1 The Architecture of Grammar and the Architecture of Syntactic Objects

This book is entitled Aspects of Grammatical Architecture for several reasons. First, although the various chapters deal with different issues, some of them central within the theory of generative grammar, others more peripheral, all of them share the assumption that only a derivational model endowed with a specific architecture can account for the complexity of language. Indeed, one of the distinguishing features of Chomskyan generative models, at least since Aspects, is the assumption that the grammar of natural languages, which by definition relates sound and meaning, is architecturally organized. The consensus today is that, when properly formalized, the tacit knowledge of linguistic structure that the speaker displays when he produces or understands fragments of his language takes the form of a computational model very similar to the Principles and Parameters framework. In this model, the grammar is conceived of as consisting of several levels of representation—D-structure, S-structure, Logical Form (LF), Phonetic Form (PF)—related by various mapping operations. These levels are distributed into components, depending on the kind of rule involved in their derivation. The two subderivations relating syntactic representations to LF-representations and to PF-representations take place within components that are distinct from each other and from syntax proper. This gives rise to a Y grammatical architecture. The properties of each level of representation are further determined by the combined effects of several modules, each dealing with a specific grammatical dimension (Case, θ-assignment, binding, movement).

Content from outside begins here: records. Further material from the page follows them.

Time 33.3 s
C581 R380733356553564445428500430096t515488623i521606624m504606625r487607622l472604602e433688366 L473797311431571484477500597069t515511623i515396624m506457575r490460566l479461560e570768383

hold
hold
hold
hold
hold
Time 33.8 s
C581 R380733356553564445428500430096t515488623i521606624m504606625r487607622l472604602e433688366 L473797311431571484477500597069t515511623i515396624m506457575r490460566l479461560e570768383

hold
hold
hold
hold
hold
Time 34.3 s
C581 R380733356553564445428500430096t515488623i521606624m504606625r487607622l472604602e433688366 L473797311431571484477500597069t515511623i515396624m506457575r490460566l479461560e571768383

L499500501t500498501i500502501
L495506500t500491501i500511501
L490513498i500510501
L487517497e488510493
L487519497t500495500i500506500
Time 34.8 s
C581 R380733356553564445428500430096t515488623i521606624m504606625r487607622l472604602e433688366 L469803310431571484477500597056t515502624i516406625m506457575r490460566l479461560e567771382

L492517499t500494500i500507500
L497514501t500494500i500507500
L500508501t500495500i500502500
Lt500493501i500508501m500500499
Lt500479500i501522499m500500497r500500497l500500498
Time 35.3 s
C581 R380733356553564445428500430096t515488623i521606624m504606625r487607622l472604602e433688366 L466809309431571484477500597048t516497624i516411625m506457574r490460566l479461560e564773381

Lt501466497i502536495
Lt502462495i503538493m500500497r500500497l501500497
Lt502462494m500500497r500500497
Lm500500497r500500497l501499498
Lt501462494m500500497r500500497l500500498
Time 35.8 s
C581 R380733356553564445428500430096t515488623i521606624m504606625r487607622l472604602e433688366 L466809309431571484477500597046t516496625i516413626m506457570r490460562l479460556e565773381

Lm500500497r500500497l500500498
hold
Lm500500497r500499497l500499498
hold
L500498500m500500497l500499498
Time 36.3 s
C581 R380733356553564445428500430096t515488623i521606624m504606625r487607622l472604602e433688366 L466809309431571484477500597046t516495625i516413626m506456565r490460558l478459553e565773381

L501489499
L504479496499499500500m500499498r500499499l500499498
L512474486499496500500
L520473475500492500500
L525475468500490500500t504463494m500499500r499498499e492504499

As is well-known, this picture is drastically modified in the Minimalist Program, sketched by Chomsky (1993, 1995b), which is based on the claim, known as the “strong minimalist thesis” (SMT), that language is an optimal solution to the interface conditions that LF and PF must satisfy. The grammar contains no “internal” level anymore, only the interface ones, i.e. LF and PF, subsist; the idea that something like D-structure exists, i.e. a prebuilt categorial architecture observing X’-theory and serving as input to the rules of lexical insertion, is abandoned; there is a derivation, narrow syntax, that relates a lexical selection, the numeration, to the semantic interface; S-structure disappears as a level of representation and is henceforth conceived as Spell-Out, the point along this mapping where syntactic information is sent to the sound interface. All in all, the Y architecture survives, albeit in a different form.

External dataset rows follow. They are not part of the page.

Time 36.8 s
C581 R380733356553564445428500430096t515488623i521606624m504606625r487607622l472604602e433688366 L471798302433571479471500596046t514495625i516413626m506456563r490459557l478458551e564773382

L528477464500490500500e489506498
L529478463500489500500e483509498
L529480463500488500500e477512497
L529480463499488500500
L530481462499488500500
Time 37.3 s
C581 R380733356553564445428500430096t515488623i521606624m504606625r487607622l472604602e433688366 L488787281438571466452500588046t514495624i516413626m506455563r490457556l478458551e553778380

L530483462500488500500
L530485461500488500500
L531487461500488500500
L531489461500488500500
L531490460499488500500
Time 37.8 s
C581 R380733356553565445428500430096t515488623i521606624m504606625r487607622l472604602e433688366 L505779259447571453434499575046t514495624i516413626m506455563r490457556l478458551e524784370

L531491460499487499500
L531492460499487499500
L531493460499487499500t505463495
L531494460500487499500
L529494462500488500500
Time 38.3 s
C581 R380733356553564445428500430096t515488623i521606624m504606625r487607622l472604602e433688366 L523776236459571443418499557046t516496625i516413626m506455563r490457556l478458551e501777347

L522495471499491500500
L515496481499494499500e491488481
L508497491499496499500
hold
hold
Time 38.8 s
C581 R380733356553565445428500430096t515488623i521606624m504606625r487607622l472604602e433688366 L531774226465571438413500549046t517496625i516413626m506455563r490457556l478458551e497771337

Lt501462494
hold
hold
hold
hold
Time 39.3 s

Under the SMT, the question of the relation between syntactic derivations and the meaning and sound interfaces comes up in different terms than before. First, the SMT leads to the expectation that many properties of narrow syntax indirectly derive from the necessity to create linguistic objects that meet the requirements of the two cognitive systems, the conceptual-intentional system C-I and the sensorimotor system SM, with which the language faculty interfaces. Since the meaning and sound representations coincide with the two interface levels and since these levels are the only representational levels in the grammar, all conditions on representations hold either at LF or at PF. Second, the syntax-external character of some aspects of LF (θ-criterion, selectional restrictions, duality of semantics…) and PF (linearization…), which were duplicated within syntax in the Principles and Parameters framework, is fully acknowledged. They are henceforth reassigned to the external components, the semantic component Σ and the phonological component Φ. These theoretical stands have important consequences for the architecture of grammar. Syntactic processes have properties of their own. Some of them are not relevant to interpretation at all. Case-checking, φ-Agree and, to some extent, A-movement are cases in point. As for those, such as A’-movement, which indeed have a clear interpretive import, they cannot be said to be motivated by semantic considerations either. This point is clearly made by Uriagereka (2002: 212), who refers to this aspect of syntactic computations as “semantic blindness.” In other words, syntax just makes available syntactic objects that are taken advantage of to represent the richness of the semantics. The autonomy of the computational system and the eviction from syntax proper of (non-structural) semantic and phonological dimensions give rise to a grammatical architecture in which the relation between form and meaning is far from trivial and is certainly not as straightforward as some popular approaches assume.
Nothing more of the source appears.